- Developer: Data General
- OS family: Data General
- Working state: Discontinued
- Source model: Closed source
- Initial release: 1970; 55 years ago
- Latest release: RDOS 7.5 / 1986; 39 years ago
- Supported platforms: NOVA, microNOVA, Eclipse
- Kernel type: Monolithic
- Default user interface: Command-line interface
- License: restricted, per machine

= Data General RDOS =

Operating system for DG Nova

The Data General RDOS (Real-time Disk Operating System) is a real-time operating system released in 1970. The software was bundled with the company's popular Nova and Eclipse minicomputers.

==Overview==
RDOS is capable of multitasking, with the ability to run up to 32 tasks (similar to the current term threads) simultaneously on each of two grounds (foreground and background) within a 64 KB memory space. Later versions of RDOS are compatible with Data General's 16-bit Eclipse minicomputer line.

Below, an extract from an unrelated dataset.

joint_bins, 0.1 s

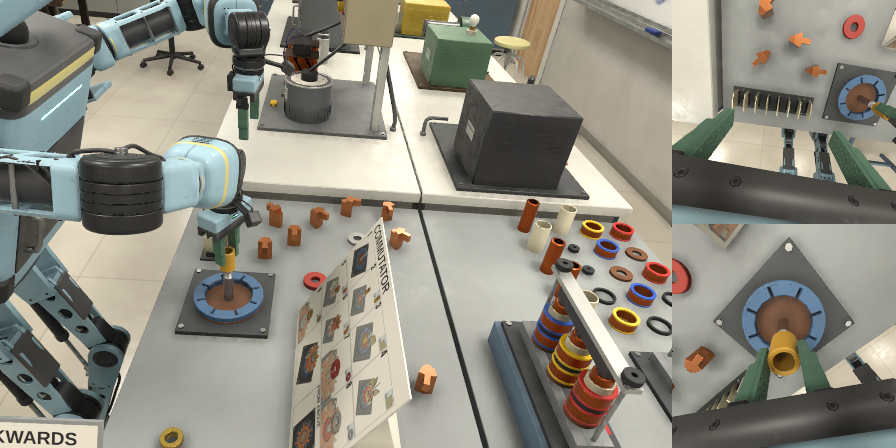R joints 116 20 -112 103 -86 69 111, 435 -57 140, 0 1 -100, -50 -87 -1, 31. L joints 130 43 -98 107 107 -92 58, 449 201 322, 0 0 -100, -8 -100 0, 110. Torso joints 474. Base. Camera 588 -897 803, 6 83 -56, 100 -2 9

A cut-down version of RDOS, without real-time background and foreground capability but still capable of running multiple threads and multi-user Data General Business Basic, is called Data General Diskette Operating System (DG-DOS or now—somewhat confusingly—simply DOS); another related operating system is RTOS, a Real-Time Operating System for diskless environments. RDOS on microNOVA-based "Micro Products" micro-minicomputers is sometimes called DG/RDOS.

RDOS was superseded in the early 1980s by Data General's AOS family of operating systems, including AOS/VS and MP/AOS (MP/OS on smaller systems).

===Commands===
The following list of commands are supported by the RDOS/DOS CLI.

- ALGOL
- APPEND
- ASM
- BASIC
- BATCH
- BOOT
- BPUNCH
- BUILD
- CCONT
- CDIR
- CHAIN
- CHATR
- CHLAT
- CLEAR
- CLG
- COPY
- CPART
- CRAND
- CREATE
- DEB
- DELETE
- DIR
- DISK
- DUMP
- EDIT
- ENDLOG
- ENPAT
- EQUIV
- EXFG
- FDUMP
- FGND
- FILCOM
- FLOAD
- FORT
- FORTRAN
- FPRINT
- GDIR
- GMEM
- GSYS
- GTOD
- INIT
- LDIR
- LFE
- LINK
- LIST
- LOAD
- LOG
- MAC
- MCABOOT
- MDIR
- MEDIT
- MESSAGE
- MKABS
- MKSAVE
- MOVE
- NSPEED
- OEDIT
- OVLDR
- PATCH
- POP
- PRINT
- PUNCH
- RDOSSORT
- RELEASE
- RENAME
- REPLACE
- REV
- RLDR
- SAVE
- SDAY
- SEDIT
- SMEM
- SPDIS
- SPEBL
- SPEED
- SPKILL
- STOD
- SYSGEN
- TPRINT
- TUOFF
- TUON
- TYPE
- VFU
- XFER

==Antitrust lawsuit==
In the late 1970s, Data General was sued (under the Sherman and Clayton antitrust acts) by competitors for their practice of bundling RDOS with the Data General Nova or Eclipse minicomputer. When Data General introduced the Data General Nova, a company called Digidyne wanted to use its RDOS operating system on its own hardware clone. Data General refused to license their software and claimed their "bundling rights". In 1985, courts including the United States Court of Appeals for the Ninth Circuit ruled against Data General in a case called Digidyne v. Data General. The Supreme Court of the United States declined to hear Data General's appeal, although Justices White and Blackmun would have heard it. The precedent set by the lower courts eventually forced Data General to license the operating system because restricting the software to only Data General's hardware was an illegal tying arrangement.

In 1999, Data General was taken over by EMC Corporation.